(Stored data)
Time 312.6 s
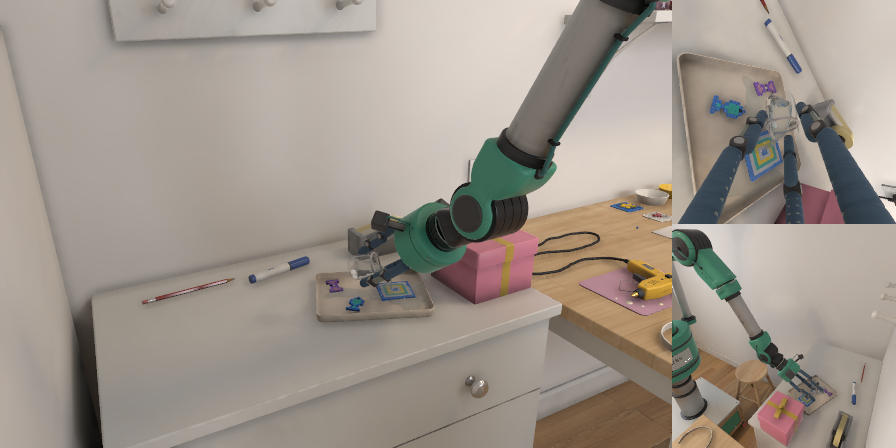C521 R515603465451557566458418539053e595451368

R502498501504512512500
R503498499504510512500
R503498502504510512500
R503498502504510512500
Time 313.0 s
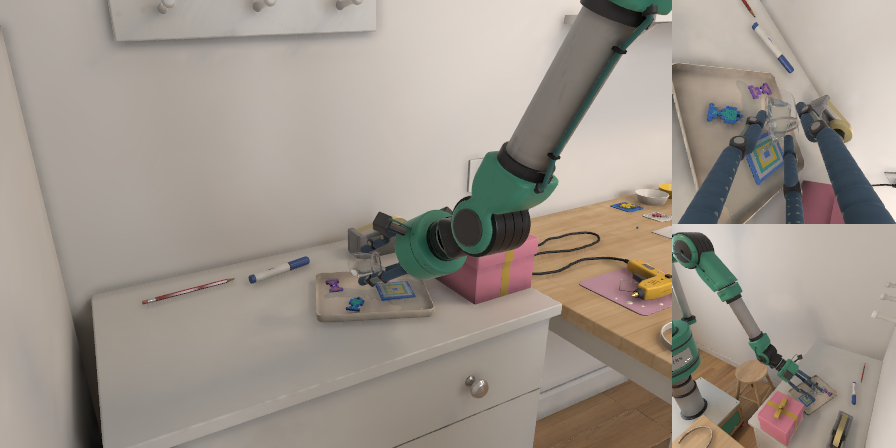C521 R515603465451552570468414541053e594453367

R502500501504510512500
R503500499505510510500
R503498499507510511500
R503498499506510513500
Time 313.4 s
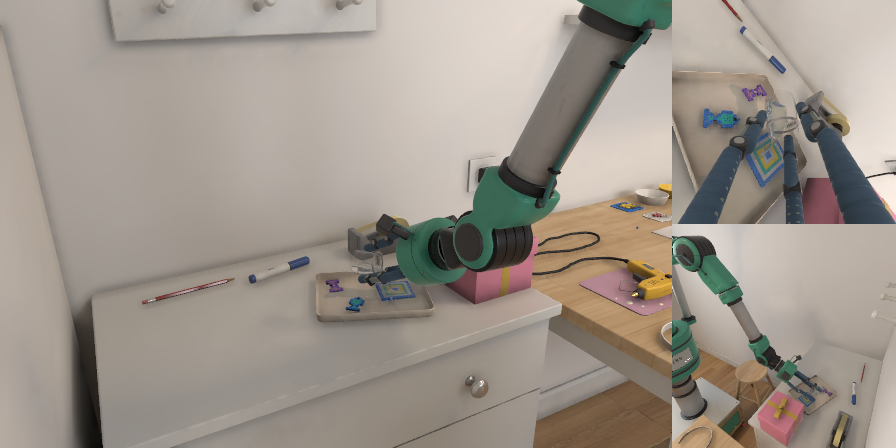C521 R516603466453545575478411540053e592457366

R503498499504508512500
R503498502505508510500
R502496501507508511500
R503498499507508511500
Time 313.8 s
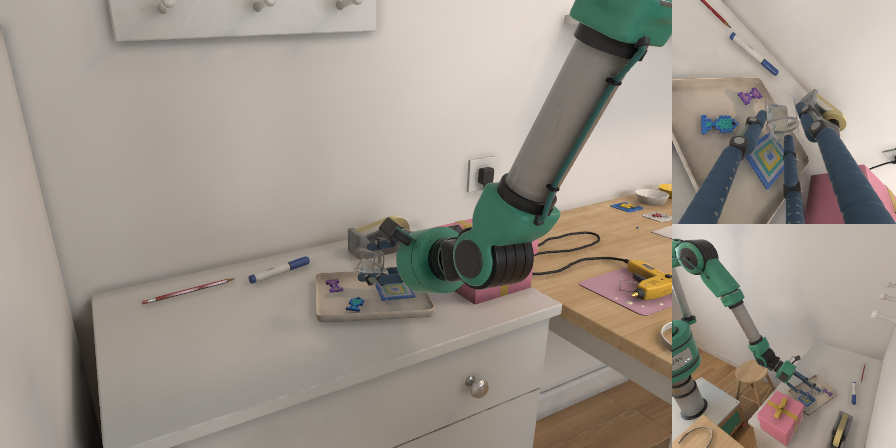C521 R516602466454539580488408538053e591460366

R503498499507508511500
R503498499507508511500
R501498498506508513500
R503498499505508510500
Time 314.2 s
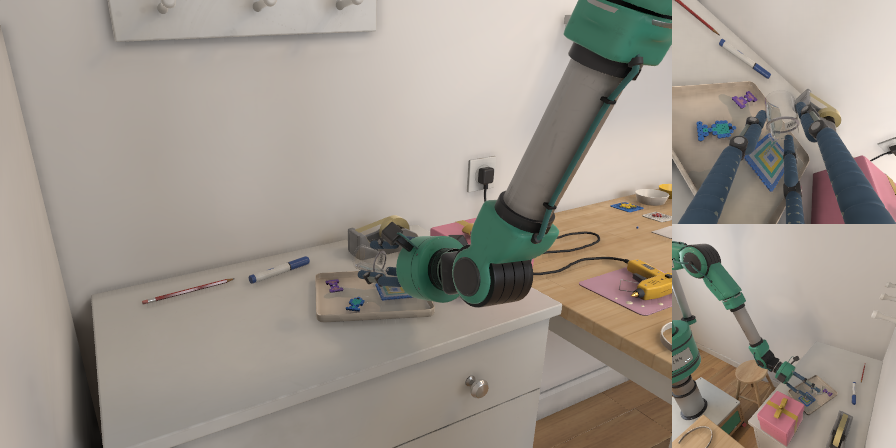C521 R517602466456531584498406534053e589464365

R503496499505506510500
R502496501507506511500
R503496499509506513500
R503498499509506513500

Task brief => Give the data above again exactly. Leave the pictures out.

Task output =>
Time 312.6 s
C521 R515603465451557566458418539053e595451368

R502498501504512512500
R503498499504510512500
R503498502504510512500
R503498502504510512500
Time 313.0 s
C521 R515603465451552570468414541053e594453367

R502500501504510512500
R503500499505510510500
R503498499507510511500
R503498499506510513500
Time 313.4 s
C521 R516603466453545575478411540053e592457366

R503498499504508512500
R503498502505508510500
R502496501507508511500
R503498499507508511500
Time 313.8 s
C521 R516602466454539580488408538053e591460366

R503498499507508511500
R503498499507508511500
R501498498506508513500
R503498499505508510500
Time 314.2 s
C521 R517602466456531584498406534053e589464365

R503496499505506510500
R502496501507506511500
R503496499509506513500
R503498499509506513500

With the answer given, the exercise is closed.